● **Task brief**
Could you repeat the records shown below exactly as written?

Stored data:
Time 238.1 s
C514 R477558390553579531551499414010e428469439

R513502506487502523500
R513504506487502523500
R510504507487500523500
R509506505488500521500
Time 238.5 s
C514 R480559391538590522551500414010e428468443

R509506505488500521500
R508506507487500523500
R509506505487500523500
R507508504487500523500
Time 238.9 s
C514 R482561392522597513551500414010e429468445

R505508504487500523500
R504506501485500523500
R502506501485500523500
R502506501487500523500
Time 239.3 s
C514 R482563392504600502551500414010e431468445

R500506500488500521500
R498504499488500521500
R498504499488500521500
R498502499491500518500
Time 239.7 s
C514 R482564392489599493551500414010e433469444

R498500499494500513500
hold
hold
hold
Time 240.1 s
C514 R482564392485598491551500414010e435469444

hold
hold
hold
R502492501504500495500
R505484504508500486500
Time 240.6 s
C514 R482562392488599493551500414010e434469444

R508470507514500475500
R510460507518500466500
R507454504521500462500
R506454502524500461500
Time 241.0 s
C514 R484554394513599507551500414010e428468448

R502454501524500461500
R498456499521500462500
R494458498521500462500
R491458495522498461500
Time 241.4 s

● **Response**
Time 238.1 s
C514 R477558390553579531551499414010e428469439

R513502506487502523500
R513504506487502523500
R510504507487500523500
R509506505488500521500
Time 238.5 s
C514 R480559391538590522551500414010e428468443

R509506505488500521500
R508506507487500523500
R509506505487500523500
R507508504487500523500
Time 238.9 s
C514 R482561392522597513551500414010e429468445

R505508504487500523500
R504506501485500523500
R502506501485500523500
R502506501487500523500
Time 239.3 s
C514 R482563392504600502551500414010e431468445

R500506500488500521500
R498504499488500521500
R498504499488500521500
R498502499491500518500
Time 239.7 s
C514 R482564392489599493551500414010e433469444

R498500499494500513500
hold
hold
hold
Time 240.1 s
C514 R482564392485598491551500414010e435469444

hold
hold
hold
R502492501504500495500
R505484504508500486500
Time 240.6 s
C514 R482562392488599493551500414010e434469444

R508470507514500475500
R510460507518500466500
R507454504521500462500
R506454502524500461500
Time 241.0 s
C514 R484554394513599507551500414010e428468448

R502454501524500461500
R498456499521500462500
R494458498521500462500
R491458495522498461500
Time 241.4 s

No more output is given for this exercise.